En el siglo XVI ya se habían ideado autómatas accionados por resortes y engranajes, que acabaron inspirando a destacados pensadores como René Descartes para afirmar que los seres humanos son máquinas complejas. En el siglo XVII, el filósofo británico Thomas Hobbes sugirió que el pensamiento surgía de pequeños movimientos mecánicos del cerebro. En el siglo XVIII, los descubrimientos sobre la electricidad y la química condujeron a nuevas teorías sobre la inteligencia humana, también de naturaleza metafórica.

El matemático John von Neumann afirmó rotundamente que la función del sistema nervioso humano es “prima facie digital”, trazando paralelismo tras paralelismo entre los componentes de las máquinas de computación de la época y los componentes del cerebro humano

Cada metáfora reflejaba el pensamiento más avanzado de la época que la engendró. Como era de esperar, pocos años después de los albores de la tecnología informática en la década de 1940, se dijo que el cerebro funcionaba como un ordenador, con el papel de hardware físico desempeñado por el propio cerebro y nuestros pensamientos sirviendo de software.
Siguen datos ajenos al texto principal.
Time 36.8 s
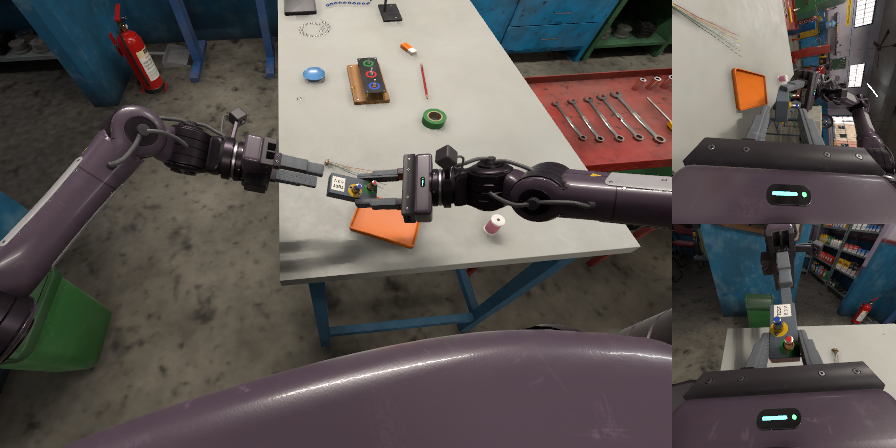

El hito que puso en marcha lo que hoy se denomina en general “ciencia cognitiva” fue la publicación de Lenguaje y comunicación (1951) por el psicólogo George Miller. Miller propuso que el mundo mental podía estudiarse rigurosamente utilizando conceptos de la teoría de la información, la computación y la lingüística.

Este tipo de pensamiento se llevó a su máxima expresión en el breve libro El ordenador y el cerebro (1958), en el que el matemático John von Neumann afirmaba rotundamente que la función del sistema nervioso humano es “prima facie digital”. Aunque reconocía que en realidad se sabía muy poco sobre el papel que desempeñaba el cerebro en el razonamiento y la memoria humanos, trazó un paralelismo tras otro entre los componentes de las máquinas de computación de la época y los componentes del cerebro humano.

Propulsado por el desarrollo posterior de la tecnología de la información, von Neumann se ha convertido en un experto en la materia.

Propulsado por los avances posteriores tanto en la tecnología informática como en la investigación del cerebro, se fue desarrollando gradualmente un ambicioso esfuerzo multidisciplinar para comprender la inteligencia humana, firmemente arraigado en la idea de que los humanos son, como los ordenadores, procesadores de información. Este esfuerzo implica ahora a miles de investigadores, consume miles de millones de dólares en financiación y ha generado una vasta literatura compuesta por artículos y libros tanto técnicos como de divulgación. El libro de Ray Kurzweil Cómo crear una mente: The Secret of Human Thought Revealed (2013), ejemplifica esta perspectiva, especulando sobre los “algoritmos” del cerebro, cómo éste “procesa los datos”, e incluso cómo se asemeja superficialmente a los circuitos integrados en su estructura.

El procesamiento de la información (PI) es una de las formas más comunes de procesamiento de la información.

La metáfora del procesamiento de la información (PI) de la inteligencia humana domina actualmente el pensamiento humano, tanto en la calle como en las ciencias. No existe prácticamente ninguna forma de discurso sobre el comportamiento humano inteligente que proceda sin emplear esta metáfora, del mismo modo que ninguna forma de discurso sobre el comportamiento humano inteligente podía proceder en ciertas épocas y culturas sin hacer referencia a un espíritu o deidad. La validez de la metáfora de la PI en el mundo actual suele asumirse sin cuestionarla.

Pero la metáfora de la PI no es una metáfora de la PI.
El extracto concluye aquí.